While Wolfe attended Miami University of Ohio, he took so many religion courses that it earned him a second major. And it was there that he was introduced to the Episcopal Church.
“I was very interested in the Episcopalian history of heart and mind,” Wolfe said. “I felt it was very intellectual, which was very appealing to a college student.”
After college he worked in business but stayed active in the Episcopal Church as a lay person and senior warden.
At age 31, Wolfe made the decision to attend seminary at the Virginia Theological Seminary. Between seminary and his position as the bishop of Kansas, Wolfe served at a congregation in Berkeley, Calif., as associate rector for community life at the historic Trinity Church in Boston and as vice rector for Saint Michael and All Angels Church in Dallas, one of the largest Episcopal churches in the country.

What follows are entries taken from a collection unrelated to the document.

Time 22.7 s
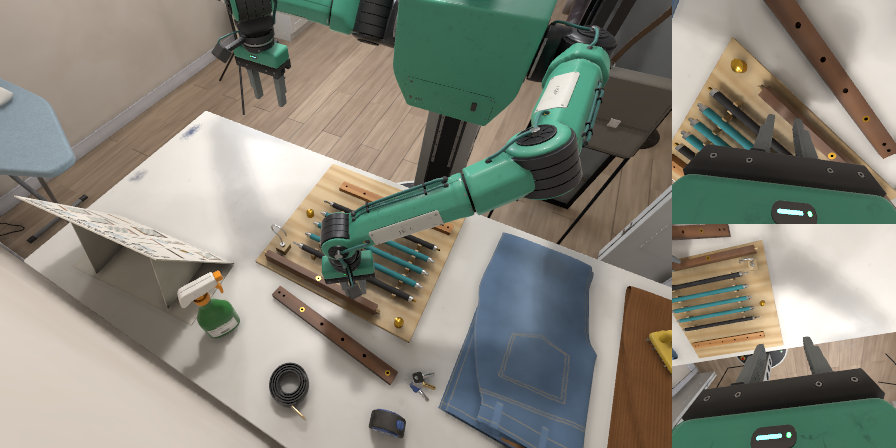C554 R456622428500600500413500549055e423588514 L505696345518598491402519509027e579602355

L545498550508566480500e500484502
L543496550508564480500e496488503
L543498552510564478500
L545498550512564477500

In 2003, Wolfe became the bishop of Kansas. Wolfe, who is now 53, was appointed at a young age and without having been the lead pastor of a church. But he had effectively been the chief operating officer of what was at that time the largest Episcopal Church in the country.
“He was young at the time he came in, but he has just turned out to be exactly what we needed,” Bingham said.

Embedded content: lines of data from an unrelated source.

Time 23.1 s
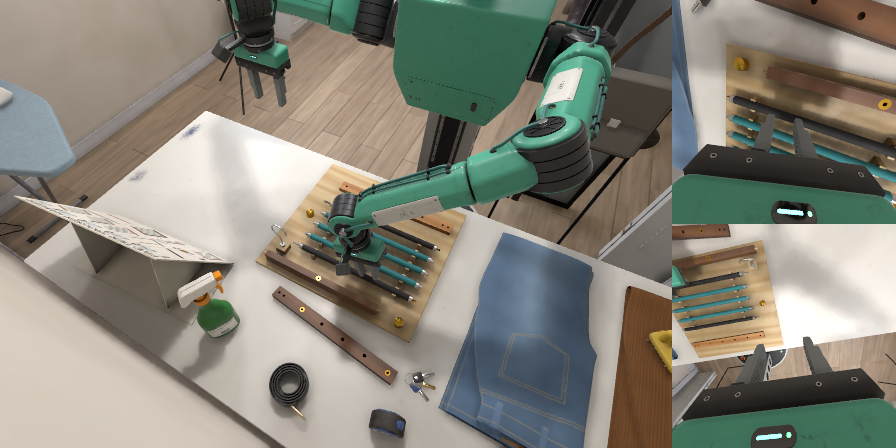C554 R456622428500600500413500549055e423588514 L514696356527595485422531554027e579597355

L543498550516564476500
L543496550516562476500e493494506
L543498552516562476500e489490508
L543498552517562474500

When Wolfe was given the position, Bingham recommended Lawrence as a great place to raise a family. Wolfe would later come to agree.
In Lawrence, Wolfe’s son William attended Bishop Seabury Academy, where he played football. William is now in his first year at Sewanee: The University of the South, and his parents are adjusting to life as empty-nesters.

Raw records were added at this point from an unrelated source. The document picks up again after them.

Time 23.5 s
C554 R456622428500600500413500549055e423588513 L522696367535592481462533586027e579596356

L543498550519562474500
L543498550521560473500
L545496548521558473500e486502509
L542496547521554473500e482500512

Wolfe sits on the board of trustees at Bishop Seabury and helped the school, which has students of various faiths, develop an Episcopal identity, said Don Schawang, head of school.
“He is just one of the most kind, thoughtful and encouraging people I have ever met,” Schawang said. “And he is just a sense of strength and stability.”
When he’s not traveling or behind the pulpit, Wolfe enjoys writing poetry, being outdoors and collecting old prayer books. Of all the characters in the Bible, Wolfe most sympathizes with the Apostle Paul, largely because of the letters Paul would write to encourage congregations in faraway lands.
“He was wanting them to stay engaged, steadfast and to remind the community to care for the poorest of people,” Wolfe said.
At meetings, Wolfe is the first to offer solutions and the last to leave, Bingham said.
“He grasps a situation, internalizes it immediately and comes up with visionary stuff,” Bingham said of Wolfe.
Throughout his career, Wolfe has seen a lot of his work as that of bridge builder. His church is one that embraces diversity, welcoming unwed mothers, divorced people, gays, lesbians and transgenders.
“That kind of inclusivity is very much at the core of the gospel,” Wolfe said. “We don’t ask what would Jesus do; we look at what he did.”
The church is growing in Haiti, Ecuador and among Hispanic communities in the United States. Within the Kansas diocese, Wolfe said, more than $1 million has been raised for medical care in Kenya. There is also a program in Wichita to help refugees from Myanmar.
Shortly after arriving to Kansas, Bingham said, Wolfe was able to reach a friendly settlement with a church that left because of differing views on homosexuality.
“He is excellent at reconciliation,” Bingham said.
His work extends beyond bridging difference between suburban Johnson County and southwest Kansas to the Archbishop of England and the churches in culturally conservative Africa.
“He’s done a lot of great work here in Kansas, nationally and internationally,” Bingham said.
No different from many other religious groups, the Episcopal Church has had to find ways to thrive in a world that is politically polarized, in rough economic times and declining in church membership.
Of all those challenges, Wolfe said the most pressing is introducing the next generation to the Christian faith.
“In a time when the culture is yelling, the church is whispering,” Wolfe said.